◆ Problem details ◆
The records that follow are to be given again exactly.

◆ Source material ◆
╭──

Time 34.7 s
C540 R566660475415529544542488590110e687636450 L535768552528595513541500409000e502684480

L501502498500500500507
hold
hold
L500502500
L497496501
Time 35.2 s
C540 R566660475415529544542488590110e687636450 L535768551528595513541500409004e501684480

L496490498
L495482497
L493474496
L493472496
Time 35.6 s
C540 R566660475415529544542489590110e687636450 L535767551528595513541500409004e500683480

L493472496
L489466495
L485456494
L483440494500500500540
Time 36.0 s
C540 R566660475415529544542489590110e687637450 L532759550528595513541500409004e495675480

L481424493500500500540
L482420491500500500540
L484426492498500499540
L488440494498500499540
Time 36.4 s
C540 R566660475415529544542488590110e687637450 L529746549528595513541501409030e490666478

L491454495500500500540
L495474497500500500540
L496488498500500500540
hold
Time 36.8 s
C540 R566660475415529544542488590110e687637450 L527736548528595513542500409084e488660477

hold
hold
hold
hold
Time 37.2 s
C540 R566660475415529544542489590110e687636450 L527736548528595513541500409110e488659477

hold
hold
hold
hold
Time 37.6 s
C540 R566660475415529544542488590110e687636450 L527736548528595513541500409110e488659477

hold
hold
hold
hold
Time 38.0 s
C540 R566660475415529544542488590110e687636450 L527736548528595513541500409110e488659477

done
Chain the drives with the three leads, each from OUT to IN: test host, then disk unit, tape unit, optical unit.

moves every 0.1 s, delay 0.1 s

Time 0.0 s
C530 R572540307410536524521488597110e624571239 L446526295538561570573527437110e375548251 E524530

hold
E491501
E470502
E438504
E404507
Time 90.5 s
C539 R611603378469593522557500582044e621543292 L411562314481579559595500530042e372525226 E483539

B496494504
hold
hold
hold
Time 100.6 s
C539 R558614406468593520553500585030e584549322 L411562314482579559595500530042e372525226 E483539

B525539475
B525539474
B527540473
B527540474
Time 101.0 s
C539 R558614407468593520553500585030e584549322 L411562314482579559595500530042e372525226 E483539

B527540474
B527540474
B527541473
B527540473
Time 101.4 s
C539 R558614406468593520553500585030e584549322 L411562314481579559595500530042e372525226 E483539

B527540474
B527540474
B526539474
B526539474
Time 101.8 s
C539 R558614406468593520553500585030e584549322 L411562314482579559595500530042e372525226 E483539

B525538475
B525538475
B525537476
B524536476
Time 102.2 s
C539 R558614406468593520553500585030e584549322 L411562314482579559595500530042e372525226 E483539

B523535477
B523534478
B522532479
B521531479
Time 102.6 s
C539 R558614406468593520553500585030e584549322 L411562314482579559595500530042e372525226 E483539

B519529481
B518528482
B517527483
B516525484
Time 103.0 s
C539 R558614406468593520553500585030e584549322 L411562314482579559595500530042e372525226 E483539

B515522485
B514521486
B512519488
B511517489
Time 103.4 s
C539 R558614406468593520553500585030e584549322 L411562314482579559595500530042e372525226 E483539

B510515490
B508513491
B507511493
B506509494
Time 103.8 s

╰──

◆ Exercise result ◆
Time 34.7 s
C540 R566660475415529544542488590110e687636450 L535768552528595513541500409000e502684480

L501502498500500500507
hold
hold
L500502500
L497496501
Time 35.2 s
C540 R566660475415529544542488590110e687636450 L535768551528595513541500409004e501684480

L496490498
L495482497
L493474496
L493472496
Time 35.6 s
C540 R566660475415529544542489590110e687636450 L535767551528595513541500409004e500683480

L493472496
L489466495
L485456494
L483440494500500500540
Time 36.0 s
C540 R566660475415529544542489590110e687637450 L532759550528595513541500409004e495675480

L481424493500500500540
L482420491500500500540
L484426492498500499540
L488440494498500499540
Time 36.4 s
C540 R566660475415529544542488590110e687637450 L529746549528595513541501409030e490666478

L491454495500500500540
L495474497500500500540
L496488498500500500540
hold
Time 36.8 s
C540 R566660475415529544542488590110e687637450 L527736548528595513542500409084e488660477

hold
hold
hold
hold
Time 37.2 s
C540 R566660475415529544542489590110e687636450 L527736548528595513541500409110e488659477

hold
hold
hold
hold
Time 37.6 s
C540 R566660475415529544542488590110e687636450 L527736548528595513541500409110e488659477

hold
hold
hold
hold
Time 38.0 s
C540 R566660475415529544542488590110e687636450 L527736548528595513541500409110e488659477

done
Chain the drives with the three leads, each from OUT to IN: test host, then disk unit, tape unit, optical unit.

moves every 0.1 s, delay 0.1 s

Time 0.0 s
C530 R572540307410536524521488597110e624571239 L446526295538561570573527437110e375548251 E524530

hold
E491501
E470502
E438504
E404507
Time 90.5 s
C539 R611603378469593522557500582044e621543292 L411562314481579559595500530042e372525226 E483539

B496494504
hold
hold
hold
Time 100.6 s
C539 R558614406468593520553500585030e584549322 L411562314482579559595500530042e372525226 E483539

B525539475
B525539474
B527540473
B527540474
Time 101.0 s
C539 R558614407468593520553500585030e584549322 L411562314482579559595500530042e372525226 E483539

B527540474
B527540474
B527541473
B527540473
Time 101.4 s
C539 R558614406468593520553500585030e584549322 L411562314481579559595500530042e372525226 E483539

B527540474
B527540474
B526539474
B526539474
Time 101.8 s
C539 R558614406468593520553500585030e584549322 L411562314482579559595500530042e372525226 E483539

B525538475
B525538475
B525537476
B524536476
Time 102.2 s
C539 R558614406468593520553500585030e584549322 L411562314482579559595500530042e372525226 E483539

B523535477
B523534478
B522532479
B521531479
Time 102.6 s
C539 R558614406468593520553500585030e584549322 L411562314482579559595500530042e372525226 E483539

B519529481
B518528482
B517527483
B516525484
Time 103.0 s
C539 R558614406468593520553500585030e584549322 L411562314482579559595500530042e372525226 E483539

B515522485
B514521486
B512519488
B511517489
Time 103.4 s
C539 R558614406468593520553500585030e584549322 L411562314482579559595500530042e372525226 E483539

B510515490
B508513491
B507511493
B506509494
Time 103.8 s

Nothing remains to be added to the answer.